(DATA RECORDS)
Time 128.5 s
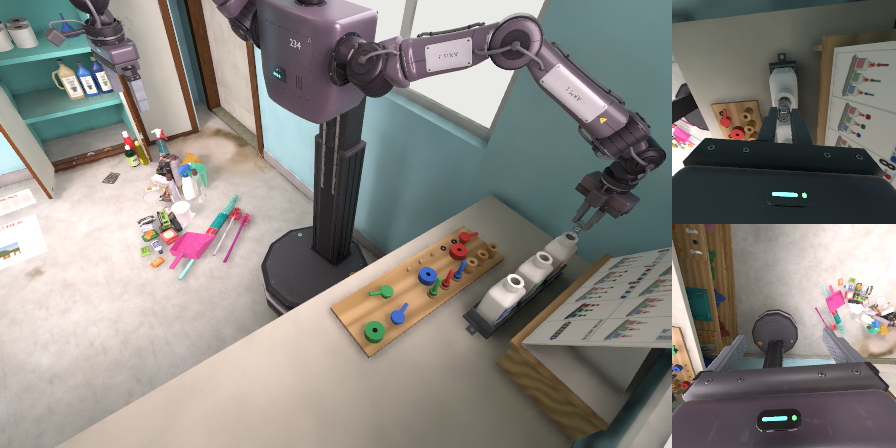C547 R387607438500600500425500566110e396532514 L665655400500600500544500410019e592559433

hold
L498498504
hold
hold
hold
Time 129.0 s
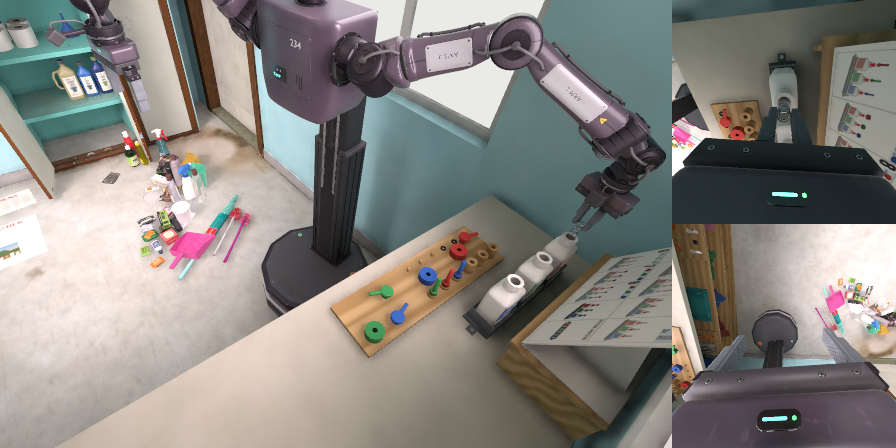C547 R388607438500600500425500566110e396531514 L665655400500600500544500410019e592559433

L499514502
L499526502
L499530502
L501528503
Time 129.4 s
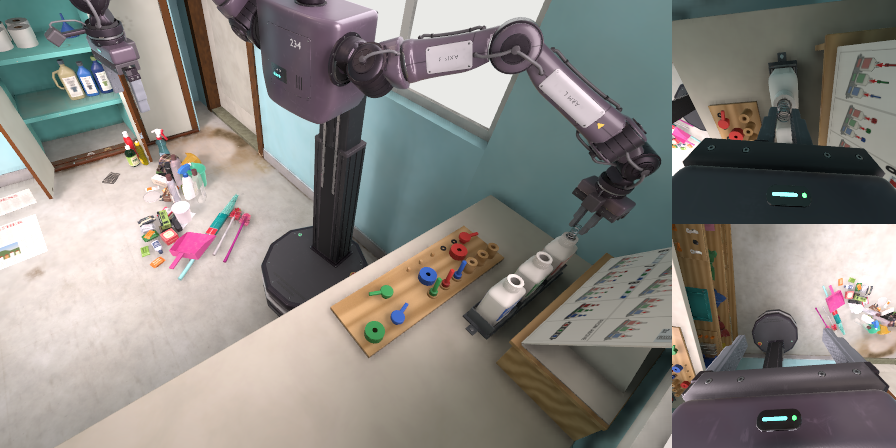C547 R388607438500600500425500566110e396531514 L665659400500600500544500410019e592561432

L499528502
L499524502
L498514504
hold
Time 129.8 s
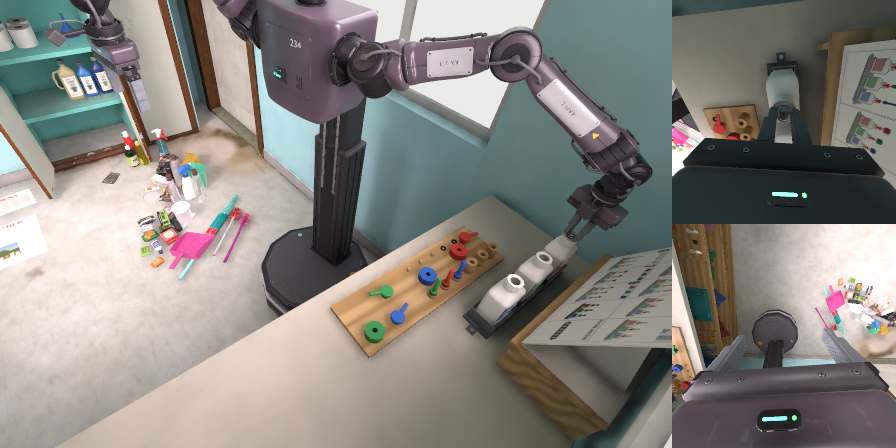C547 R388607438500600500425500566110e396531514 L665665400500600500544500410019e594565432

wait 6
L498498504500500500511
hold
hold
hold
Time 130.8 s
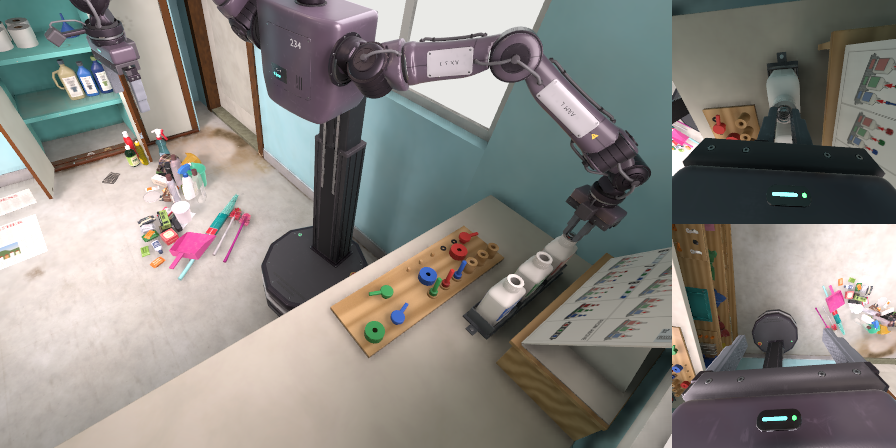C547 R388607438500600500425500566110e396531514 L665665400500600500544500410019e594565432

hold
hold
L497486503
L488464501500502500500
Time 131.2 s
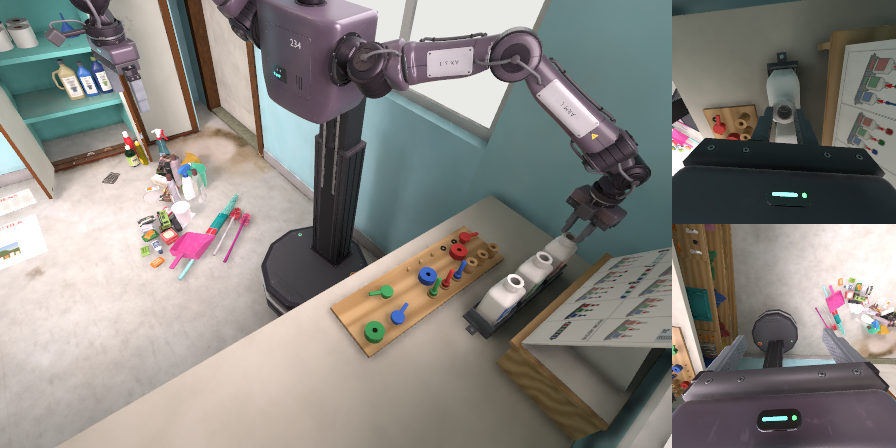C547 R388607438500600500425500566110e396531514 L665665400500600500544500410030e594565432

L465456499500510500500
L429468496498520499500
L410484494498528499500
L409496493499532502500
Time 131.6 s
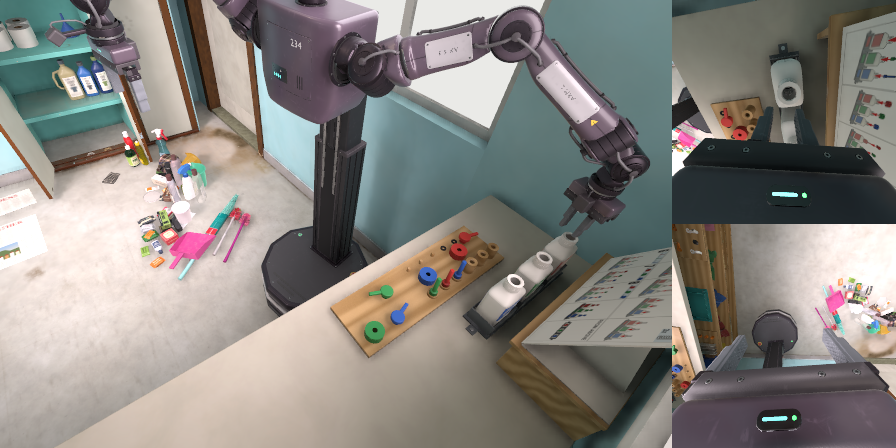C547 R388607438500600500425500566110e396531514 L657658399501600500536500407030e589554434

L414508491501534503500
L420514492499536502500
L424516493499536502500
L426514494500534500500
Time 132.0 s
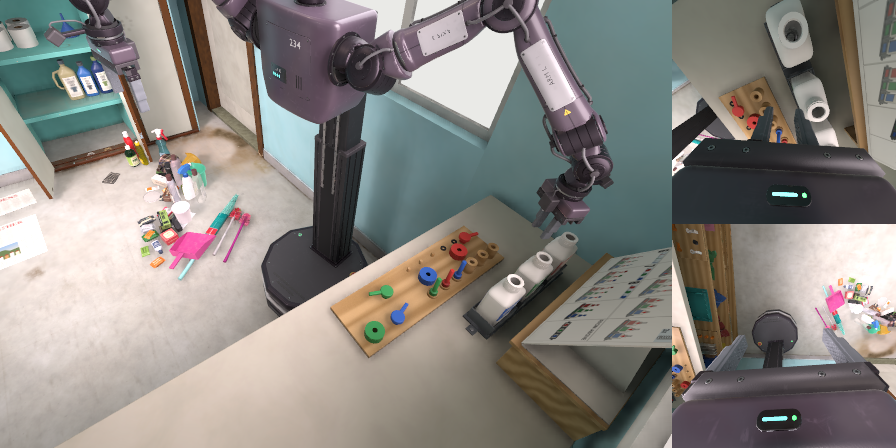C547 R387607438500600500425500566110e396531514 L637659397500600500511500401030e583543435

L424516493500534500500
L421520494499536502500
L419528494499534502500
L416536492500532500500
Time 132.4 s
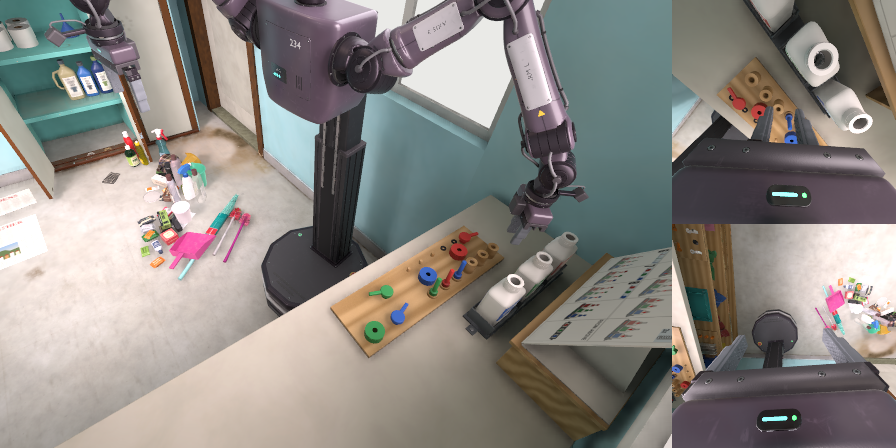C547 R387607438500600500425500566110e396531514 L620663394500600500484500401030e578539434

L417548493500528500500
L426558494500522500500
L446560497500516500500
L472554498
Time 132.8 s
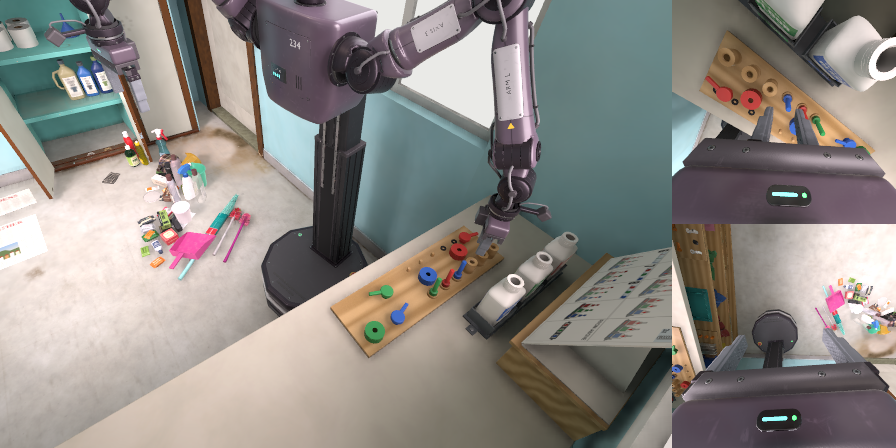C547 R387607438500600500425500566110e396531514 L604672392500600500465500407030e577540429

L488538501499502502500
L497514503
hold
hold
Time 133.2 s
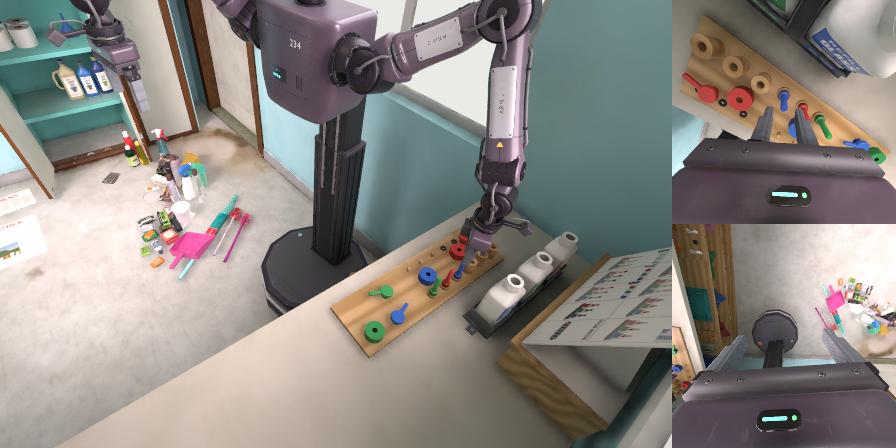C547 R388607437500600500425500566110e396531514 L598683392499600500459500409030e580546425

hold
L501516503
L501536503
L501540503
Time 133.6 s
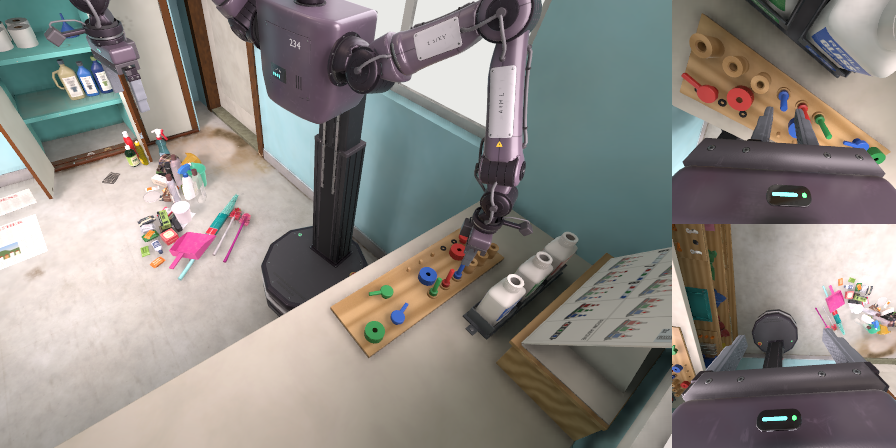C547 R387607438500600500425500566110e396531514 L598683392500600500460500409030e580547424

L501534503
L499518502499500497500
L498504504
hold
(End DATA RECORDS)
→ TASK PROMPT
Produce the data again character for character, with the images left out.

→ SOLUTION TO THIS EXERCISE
Time 128.5 s
C547 R387607438500600500425500566110e396532514 L665655400500600500544500410019e592559433

hold
L498498504
hold
hold
hold
Time 129.0 s
C547 R388607438500600500425500566110e396531514 L665655400500600500544500410019e592559433

L499514502
L499526502
L499530502
L501528503
Time 129.4 s
C547 R388607438500600500425500566110e396531514 L665659400500600500544500410019e592561432

L499528502
L499524502
L498514504
hold
Time 129.8 s
C547 R388607438500600500425500566110e396531514 L665665400500600500544500410019e594565432

wait 6
L498498504500500500511
hold
hold
hold
Time 130.8 s
C547 R388607438500600500425500566110e396531514 L665665400500600500544500410019e594565432

hold
hold
L497486503
L488464501500502500500
Time 131.2 s
C547 R388607438500600500425500566110e396531514 L665665400500600500544500410030e594565432

L465456499500510500500
L429468496498520499500
L410484494498528499500
L409496493499532502500
Time 131.6 s
C547 R388607438500600500425500566110e396531514 L657658399501600500536500407030e589554434

L414508491501534503500
L420514492499536502500
L424516493499536502500
L426514494500534500500
Time 132.0 s
C547 R387607438500600500425500566110e396531514 L637659397500600500511500401030e583543435

L424516493500534500500
L421520494499536502500
L419528494499534502500
L416536492500532500500
Time 132.4 s
C547 R387607438500600500425500566110e396531514 L620663394500600500484500401030e578539434

L417548493500528500500
L426558494500522500500
L446560497500516500500
L472554498
Time 132.8 s
C547 R387607438500600500425500566110e396531514 L604672392500600500465500407030e577540429

L488538501499502502500
L497514503
hold
hold
Time 133.2 s
C547 R388607437500600500425500566110e396531514 L598683392499600500459500409030e580546425

hold
L501516503
L501536503
L501540503
Time 133.6 s
C547 R387607438500600500425500566110e396531514 L598683392500600500460500409030e580547424

L501534503
L499518502499500497500
L498504504
hold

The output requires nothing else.